Pour aller plus loin : Nicolas Sarkozy ou l'art détourné du référendum.
Dans le cas de François Bayrou, celui-ci se montre déjà plus précis ses intentions, en annonçant d'ores et déjà que le référendum qu'il désire se tiendrait le 10 juin et porterait sur l'approbation d'une loi cadre destinée à moraliser la vie publique. Le vote porterait entre autres sur une reconnaissance du vote blanc, une introduction de la proportionnelle ou une réduction du nombre de parlementaires, et beaucoup d'autres mesures ayant toutes pour objectif de rendre le pouvoir public plus impartial et plus rigoureux. En cela, le centriste prendrait presque des accents gaullistes.
Pour aller plus loin : François Bayrou propose un référendum.
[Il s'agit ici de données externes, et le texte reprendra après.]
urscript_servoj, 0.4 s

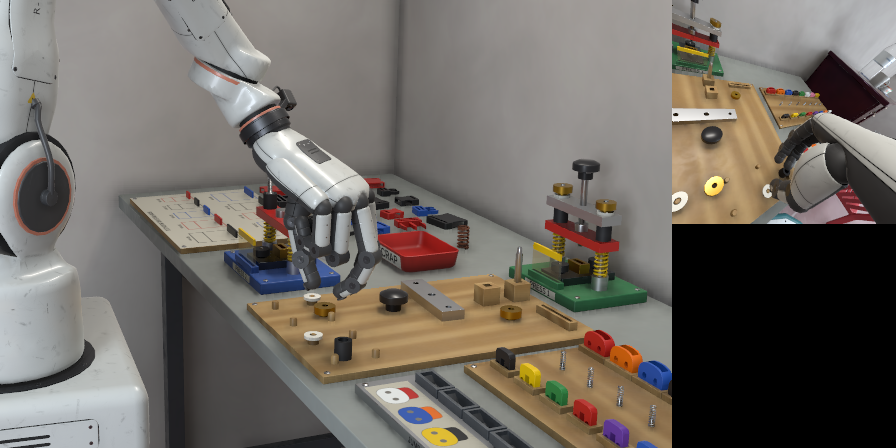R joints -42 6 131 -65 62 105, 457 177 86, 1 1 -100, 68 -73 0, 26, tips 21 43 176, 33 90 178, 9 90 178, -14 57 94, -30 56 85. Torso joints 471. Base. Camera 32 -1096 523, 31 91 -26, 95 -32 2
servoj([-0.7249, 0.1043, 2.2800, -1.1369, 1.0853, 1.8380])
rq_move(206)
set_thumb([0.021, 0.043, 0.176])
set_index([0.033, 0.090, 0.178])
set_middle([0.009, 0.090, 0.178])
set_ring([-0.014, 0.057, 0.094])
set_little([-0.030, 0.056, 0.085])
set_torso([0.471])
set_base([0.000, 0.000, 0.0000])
Dans l'histoire politique française, le référendum occupe une place particulière. Fustigé pendant longtemps à cause du souvenir de Louis-Napoléon Bonaparte, il fut réhabilité par le président de Gaulle qui l'utilisa à outrance, avant de démissionner à cause du résultat d'un référendum justement, dont il interprétait le résultat négatif comme un désavouement de sa présidence. Depuis, les présidents l'utilisèrent avec parcimonie, conscients que cet outil pouvait vite devenir une manière pour les français de rejeter l'exécutif, sans réellement répondre à la question. Ce fut en partie le cas en 2005 et depuis plus aucun n'eut lieu en France métropolitaine. Donner son avis au peuple, oui mais pas trop car il est quand même souvent frondeur.
En 2008, à l'occasion de la réforme constitutionnel, on introduisit le concept de "référendum d'initiative populaire" qui devait donner l'opportunité aux français de déclencher eux-mêmes ce processus. Révolutionnaire en apparence, ce mécanisme ne fut jamais appliqué dans la constitution car les décrets d'application n'ont jamais été pris par le Gouvernement, tant bien même que l'Assemblée nationale ait voté la loi organique permettant sa réalisation. Cependant, le Sénat n'a jamais vu cette loi être inscrite à l'ordre du jour par le Gouvernement et n'a pu le faire lui-même tant son agenda législatif est chargé en cette fin de session. Le référendum d'initiative populaire, ce sera donc pour plus tard, ou jamais.
A quoi peut servir la promesse du référendum aux français ? Est-ce que cela peut vraiment peser dans la balance ? Pour une partie oui, car il est vrai que les français aimeraient sans doute donner leurs avis sur certains sujets. Cependant, de tels votes deviennent souvent des plébiscites pour ou contre le pouvoir en place, comme le prouvèrent les exemples de 1969 et de 2005. Une arme à utiliser avec parcimonie donc, et le candidat socialiste ne s'y trompe pas en déclarant ne vouloir d'un référendum que sur deux sujets : les institutions et la construction européenne.
En revanche, cela peut donner une image "proche du peuple", que recherchent activement quasiment tous les candidats. Le référendum est dans cette campagne utilisé comme une arme purement démagogique mais dans le climat de suspicion actuel qui existe face aux politiques, il n'est pas certain que de telles promesses fassent pencher la balance en faveur de tel candidat.